The minty shower gel swirling in soapy suds at his feet clearly hasn’t refreshed him. He has lost weight, his stomach almost flat. He twists off the dial and the showerhead drip-drip-drips. ‘It was fine. Everything is close to being sorted. I might need to go away for another weekend though.’ He yawns. ‘An early night is in order.’

‘I’m up for that.’ I’ll sleep easier with him next to me.

‘I might sleep in the spare room tonight. I’m so knackered. You can stay up late with Lisa and not have to worry about waking me when you come up to bed.’

My protests gather and retreat. He’s never slept in the spare room before but his eyes are rimmed red and he does look exhausted.

‘‘I’ll start dinner.’

‘I’m not that hungry.’ He steps out of the cubicle.

‘You must eat with us. Lisa is here.’

‘I don’t know if I can cope with all the baby talk. The family stuff. Sorry,’ he adds as my face falls. ‘Of course I’ll join you.
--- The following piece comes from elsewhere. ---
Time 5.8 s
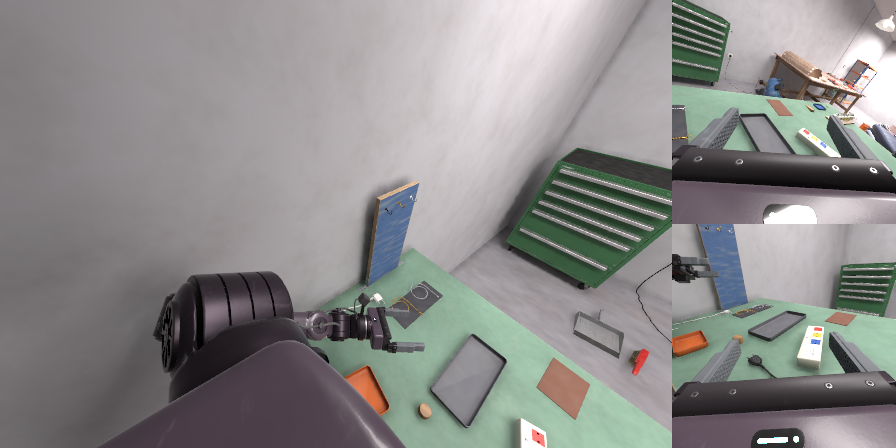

I’m just shattered. I’ll be down soon.’

I hesitate for a second before leaving the room but he doesn’t speak again, scouring furiously at his skin with a rough white towel instead, as though he wishes he could rub himself away.



In the kitchen Lisa is lifting things out of the fridge. ‘I thought I’d cook.’ She sets a box of eggs on the side.
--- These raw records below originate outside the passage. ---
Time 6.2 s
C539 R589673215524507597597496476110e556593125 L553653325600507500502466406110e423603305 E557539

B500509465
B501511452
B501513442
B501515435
‘I’m supposed to be looking after you.’

‘I know it shook you up. What happened earlier.’

‘Do you think someone deliberately locked me in?’

‘Why would they do that?’ Lisa tilts her head to one side as she waits for my answer.

‘I don’t know.’ Outside the window the sky is darkening. Day dissolving into night. ‘What are you cooking?’

‘How about a frittata? Do you have a silicon dish?’

‘No, but Clare probably does. I need to see if she’s sold her raffle tickets yet for the bank holiday fundraiser.’ I jam my feet back into my shoes.



Outside, the wind is whipping the cherry tree outside our house and it creaks and bends. I knock on Clare’s door and wrap my arms around myself to keep out the biting chill as I wait.

‘Kat!’ Surprise crosses her face.

I shuffle from foot to foot trying to keep warm. ‘Could I borrow a silicon baking dish?’

‘Sure.’ She hesitates, glances behind her before stepping backwards. ‘Come in a sec.’

‘Gorgeous flowers.’ The bouquet delivered earlier stands on the coffee table in a cracked silver vase. ‘Secret admirer?’

‘Unfortunately not.’ I wait for her to elaborate further, but she walks into the kitchen and calls over her shoulder: ‘I’ll just grab you the silicon dish.’

Her heels click-click-click against the tiles in the kitchen. I can’t resist crossing the lounge and picking out the card that came with the flowers. Scribbled in blue biro is the letter ‘N’ and a single x but that is enough to make my heart twist. Clare’s footsteps grow louder, and I drop the card and pick up a brochure for Italy and thumb through it, hardly taking in the images of brilliant blue sky and white sandy beaches. Nick and I never did book that holiday.

‘It looks stunning doesn’t it?’ Clare peers over my shoulder. ‘I fancy the coast but think I’m going to start with Rome.’

‘Expensive?’ The word slips out automatically but she is always complaining Akhil doesn’t pay maintenance.